Gingerbread Whoopie Pies with Lemon Crème

gingerbread pies

Ingredients

  • 1 recipe Gingerbread Cookie Dough
  • 1 jar (7 ounces) marshmallow cream
  • 1/4 cup (1/2 stick) butter, softened
  • 4 ounces (1/2 package) cream cheese, softened
  • 1 teaspoon McCormick Pure Lemon Extract
  • 1 cup crushed peppermint candies

 

Preparation

  1. Prepare 1 recipe Gingerbread Cookie Dough as directed.
  2. Shape dough into 1-inch balls. Roll in granulated sugar. Place 2 inches apart on ungreased baking sheets.
  3. Bake in preheated 350°F oven 8 to 10 minutes or until edges of cookies just begin to brown. Remove to wire racks; cool completely.
  4. Mix marshmallow cream, butter, cream cheese and extract in medium bowl until well blended.
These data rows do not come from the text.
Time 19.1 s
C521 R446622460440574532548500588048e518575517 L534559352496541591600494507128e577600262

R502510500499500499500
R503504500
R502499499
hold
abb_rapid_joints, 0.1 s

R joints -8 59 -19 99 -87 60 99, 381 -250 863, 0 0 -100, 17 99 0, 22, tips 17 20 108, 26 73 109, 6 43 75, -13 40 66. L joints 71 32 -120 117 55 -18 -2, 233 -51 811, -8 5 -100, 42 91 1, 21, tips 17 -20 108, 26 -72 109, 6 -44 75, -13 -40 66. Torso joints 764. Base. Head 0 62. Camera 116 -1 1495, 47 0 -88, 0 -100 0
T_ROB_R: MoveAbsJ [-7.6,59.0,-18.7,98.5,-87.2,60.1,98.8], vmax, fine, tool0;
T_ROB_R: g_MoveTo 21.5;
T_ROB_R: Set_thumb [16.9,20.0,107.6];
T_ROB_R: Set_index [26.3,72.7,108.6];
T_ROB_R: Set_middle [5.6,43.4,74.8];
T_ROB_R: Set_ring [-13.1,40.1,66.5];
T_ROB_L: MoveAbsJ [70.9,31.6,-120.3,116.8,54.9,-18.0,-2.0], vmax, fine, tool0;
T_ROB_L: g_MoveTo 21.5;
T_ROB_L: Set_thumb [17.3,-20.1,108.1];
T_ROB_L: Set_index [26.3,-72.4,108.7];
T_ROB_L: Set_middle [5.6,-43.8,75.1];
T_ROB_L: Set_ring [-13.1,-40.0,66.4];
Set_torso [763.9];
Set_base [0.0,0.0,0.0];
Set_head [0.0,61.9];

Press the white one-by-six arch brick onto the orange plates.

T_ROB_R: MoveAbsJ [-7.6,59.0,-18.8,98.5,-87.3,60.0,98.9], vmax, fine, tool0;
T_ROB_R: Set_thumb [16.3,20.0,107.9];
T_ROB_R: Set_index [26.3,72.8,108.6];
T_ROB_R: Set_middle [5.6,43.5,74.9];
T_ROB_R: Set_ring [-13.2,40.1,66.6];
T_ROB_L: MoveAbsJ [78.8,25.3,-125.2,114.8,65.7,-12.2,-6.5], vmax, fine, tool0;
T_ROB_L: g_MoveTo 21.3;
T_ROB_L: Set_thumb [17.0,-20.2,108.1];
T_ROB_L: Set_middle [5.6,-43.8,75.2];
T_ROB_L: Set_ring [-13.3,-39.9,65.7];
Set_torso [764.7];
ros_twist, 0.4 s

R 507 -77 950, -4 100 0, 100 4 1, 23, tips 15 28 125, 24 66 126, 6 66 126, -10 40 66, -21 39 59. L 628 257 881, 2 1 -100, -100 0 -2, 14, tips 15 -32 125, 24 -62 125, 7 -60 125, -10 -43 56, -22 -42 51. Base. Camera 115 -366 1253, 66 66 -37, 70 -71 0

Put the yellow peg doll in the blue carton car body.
To assemble whoopie pies, place about 1 tablespoon filling on the flat side of 1 cookie. Top with a second cookie, pressing gently to spread the filling. Roll sides of whoopie pies in crushed candy. Repeat with remaining cookies. Refrigerate whoopie pies between layers of wax paper in airtight container up to 5 days.

 

Notes, Tips & Suggestions
Flavor Variations: Whoopie pies can also be rolled in chopped pistachio nuts, toasted sliced almonds or mini chocolate chips.